How to Let Users Edit Database Rows from a WordPress Page (No Coding)
You have a MySQL table — inventory, a client list, employee records — and you want staff to update it from a WordPress page. Not from the WordPress admin. Not from phpMyAdmin. From a clean, simple interface on your site, accessible to anyone with the right role or page password.
This is a surprisingly common need, and a surprisingly annoying thing to find a plugin for. Most table plugins are read-only. The ones that support editing either require expensive subscriptions or complex configuration. This post shows how to do it with NMR jsGrid in about 10 minutes.
What You’ll Build
A WordPress page containing an interactive grid. Rows show data from your MySQL table. Users can:
- Click a row to edit field values inline
- Add new rows via an insert form at the top of the grid
- Delete rows with a confirm action
- Filter and sort without page reload
All changes go directly to your database via AJAX. No PHP custom development required.

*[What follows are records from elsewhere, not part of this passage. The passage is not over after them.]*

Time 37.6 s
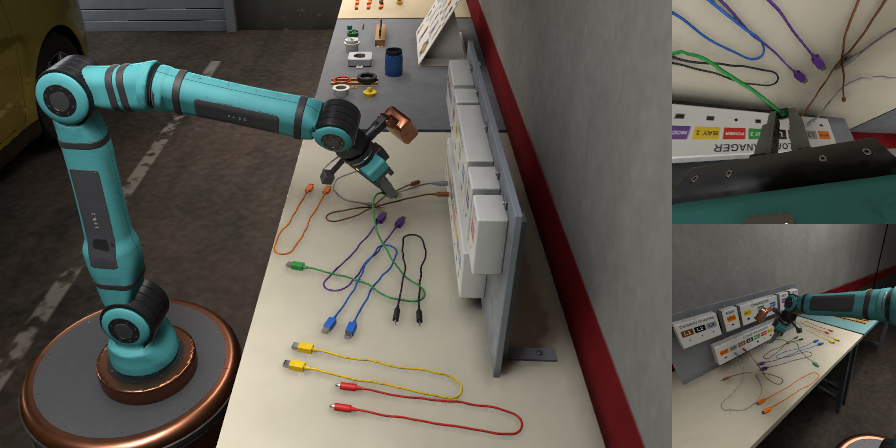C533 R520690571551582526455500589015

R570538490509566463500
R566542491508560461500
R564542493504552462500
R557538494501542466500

Step 1: Install NMR jsGrid
Go to WordPress Admin → Plugins → Add New. Search for “NMR jsGrid”. Install and activate.
Step 2: Create a New Grid
In the WordPress sidebar, click NMR jsGrid → Add New Grid.

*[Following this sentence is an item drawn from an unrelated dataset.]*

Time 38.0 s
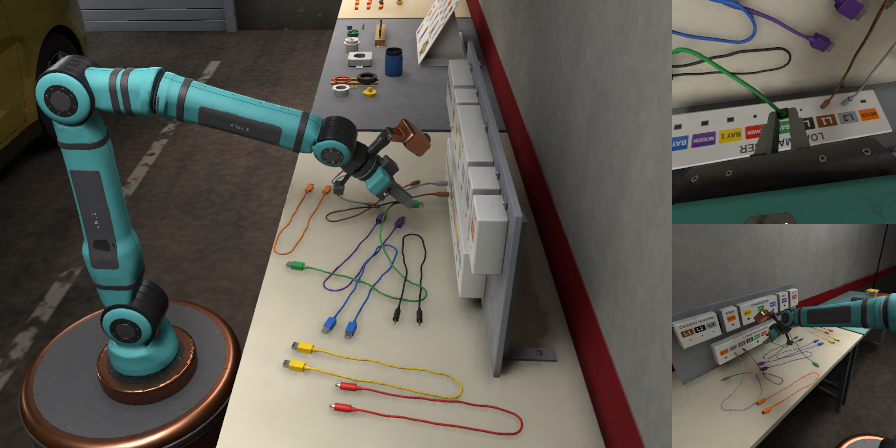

Give it a short ID — this becomes the shortcode parameter. Example: inventory.
Step 3: Configure the Data Source
Set Data Source to SQL. In the query field, enter a SELECT statement that reads from your table. Example for an inventory table:
SELECT id, product_name, sku, quantity, location, last_updated
FROM my_inventory
In the Write Table field, enter the table name that INSERT, UPDATE, and DELETE operations will target. In most cases, this is the same table: my_inventory.
Step 4: Add Columns
Add a column entry for each field in your SELECT. For each column, set:
- Name — must match the field name in your query exactly
- Title — label shown in the column header
- Type — text, number, date, checkbox, textarea
- Editable — whether this field can be changed in the edit form
For the primary key field (e.g. id): set Type to “number”, leave Editable off. This field identifies which row to update/delete.

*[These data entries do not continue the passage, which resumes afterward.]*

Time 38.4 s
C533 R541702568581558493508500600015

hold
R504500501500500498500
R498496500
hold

Add a Control column at the end — this renders the Edit and Delete buttons on each row.
Step 5: Enable Editing, Inserting, Deleting
In the Grid Options section, toggle on:
- Editing — lets users click Edit on a row and save changes
- Inserting — shows an insert row at the top for adding new records
- Deleting — shows a Delete button on each row
Step 6: Embed on a Page
Create or edit a WordPress page. Add the shortcode block and enter:
Publish the page. The grid is live.
Access Control
To restrict who can edit, use WordPress’s built-in page access tools:
- Set the page to “Password protected” for simple team access
- Use a membership plugin to restrict by user role
- Use a plugin like Members or User Role Editor to control who sees the page
The grid itself doesn’t manage access — WordPress page/post visibility handles that.
Result
Your team gets a clean, spreadsheet-style interface on a WordPress page. No admin credentials needed. No custom PHP. Data lives in your database and updates immediately on save.